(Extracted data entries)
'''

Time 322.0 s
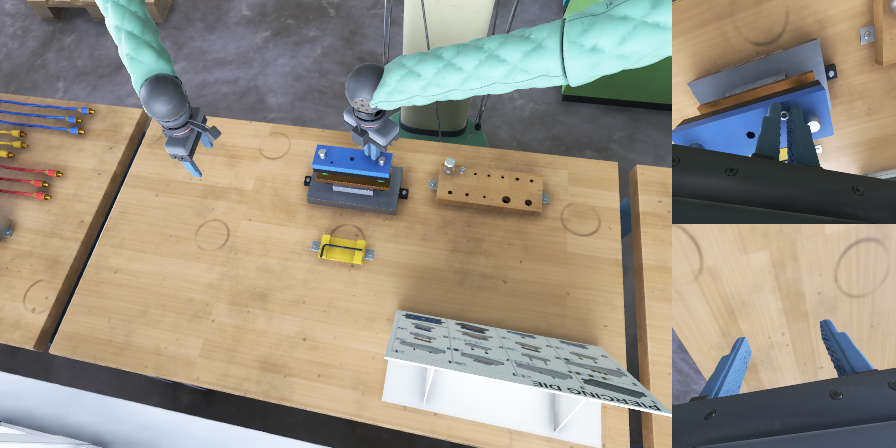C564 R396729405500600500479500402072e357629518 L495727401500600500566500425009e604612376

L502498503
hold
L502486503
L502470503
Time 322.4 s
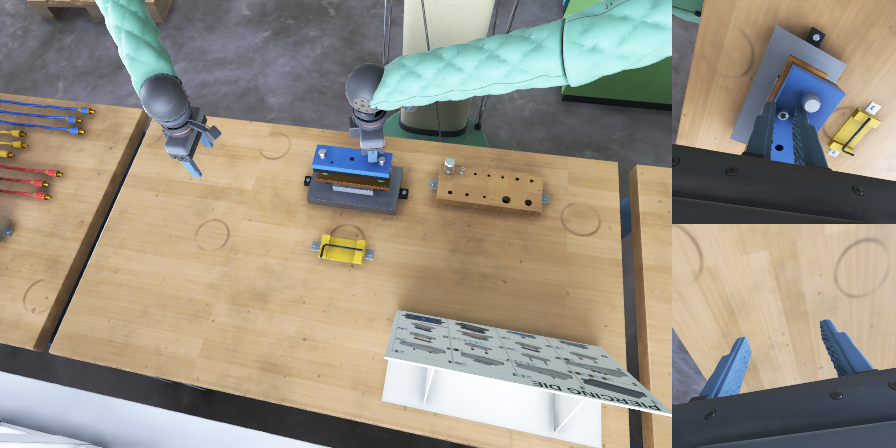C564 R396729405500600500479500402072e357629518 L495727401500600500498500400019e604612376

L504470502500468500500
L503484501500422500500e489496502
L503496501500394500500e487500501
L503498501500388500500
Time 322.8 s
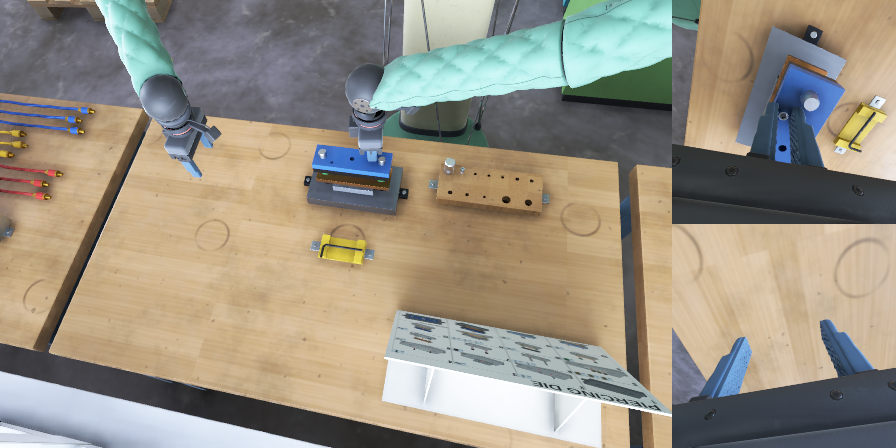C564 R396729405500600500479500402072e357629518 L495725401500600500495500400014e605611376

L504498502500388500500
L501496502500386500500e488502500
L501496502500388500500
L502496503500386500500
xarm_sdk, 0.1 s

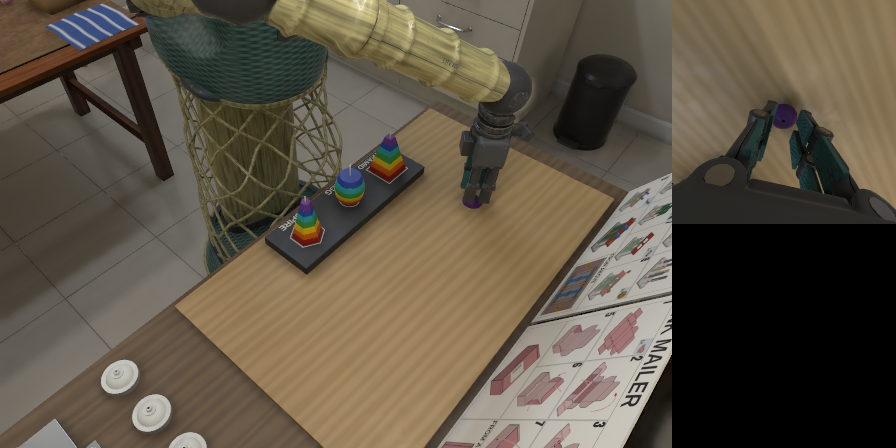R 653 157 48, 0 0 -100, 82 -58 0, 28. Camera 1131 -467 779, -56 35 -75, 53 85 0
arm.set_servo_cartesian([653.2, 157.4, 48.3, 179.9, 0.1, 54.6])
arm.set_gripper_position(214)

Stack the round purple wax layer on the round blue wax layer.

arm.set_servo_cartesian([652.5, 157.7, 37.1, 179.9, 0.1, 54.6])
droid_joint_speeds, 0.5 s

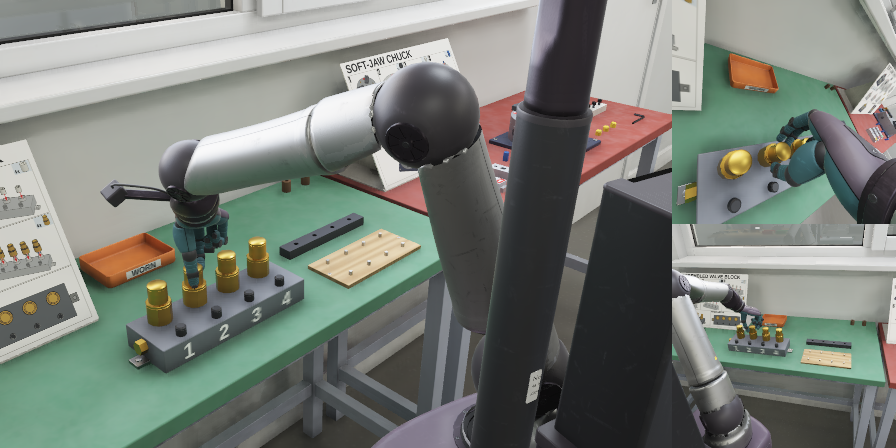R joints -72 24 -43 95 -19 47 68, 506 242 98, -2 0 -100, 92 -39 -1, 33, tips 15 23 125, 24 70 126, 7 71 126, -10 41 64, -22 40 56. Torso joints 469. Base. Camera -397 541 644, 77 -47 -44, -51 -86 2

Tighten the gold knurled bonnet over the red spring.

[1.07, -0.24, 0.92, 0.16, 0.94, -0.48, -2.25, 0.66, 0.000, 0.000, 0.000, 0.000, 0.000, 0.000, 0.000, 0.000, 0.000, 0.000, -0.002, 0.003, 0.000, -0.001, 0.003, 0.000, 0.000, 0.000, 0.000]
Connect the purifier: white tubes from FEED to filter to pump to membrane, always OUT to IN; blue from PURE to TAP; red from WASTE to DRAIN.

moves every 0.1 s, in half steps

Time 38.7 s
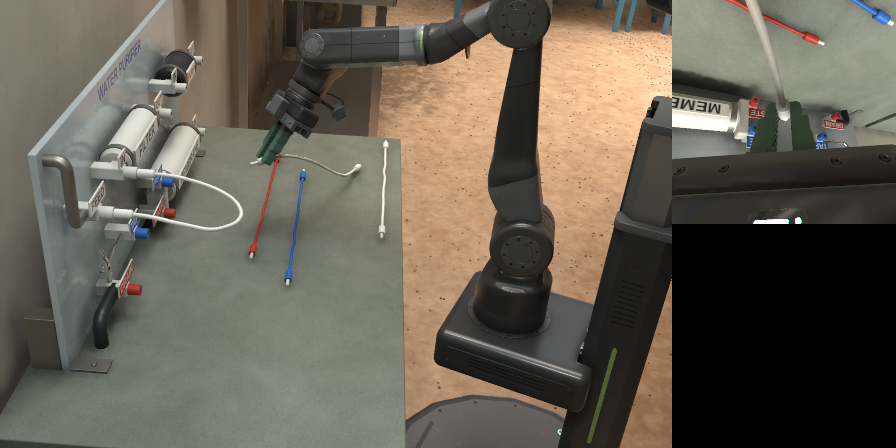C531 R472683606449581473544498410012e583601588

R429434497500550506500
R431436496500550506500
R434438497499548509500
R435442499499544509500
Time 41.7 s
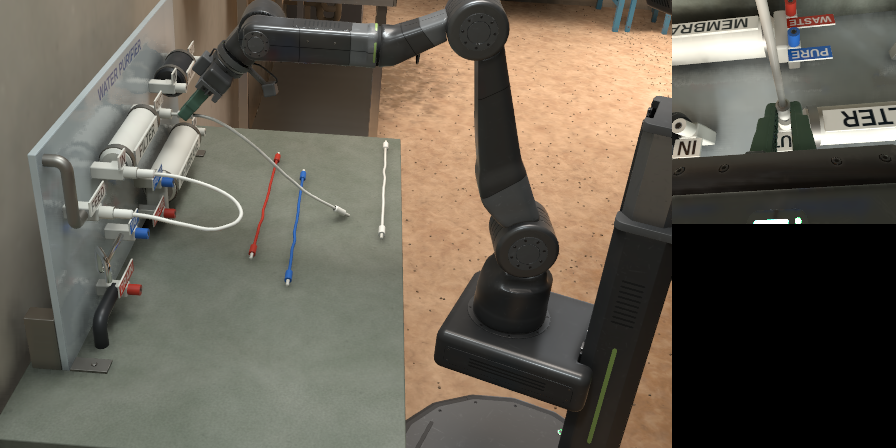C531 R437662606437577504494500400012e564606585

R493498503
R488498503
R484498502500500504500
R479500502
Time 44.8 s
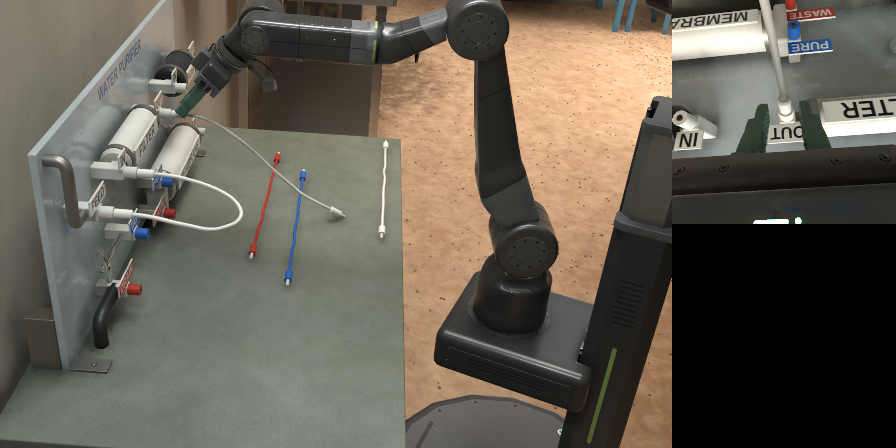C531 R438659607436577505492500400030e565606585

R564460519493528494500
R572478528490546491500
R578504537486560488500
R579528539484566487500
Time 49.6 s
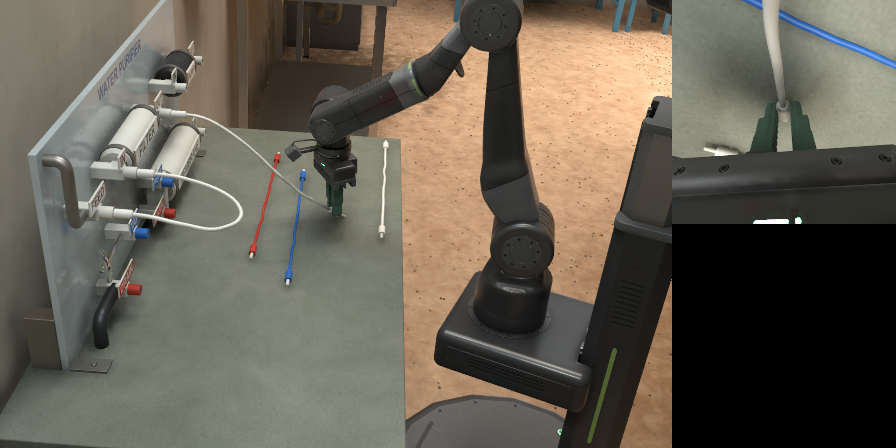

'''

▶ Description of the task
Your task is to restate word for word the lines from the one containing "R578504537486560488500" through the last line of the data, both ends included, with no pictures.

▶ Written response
R578504537486560488500
R579528539484566487500
Time 49.6 s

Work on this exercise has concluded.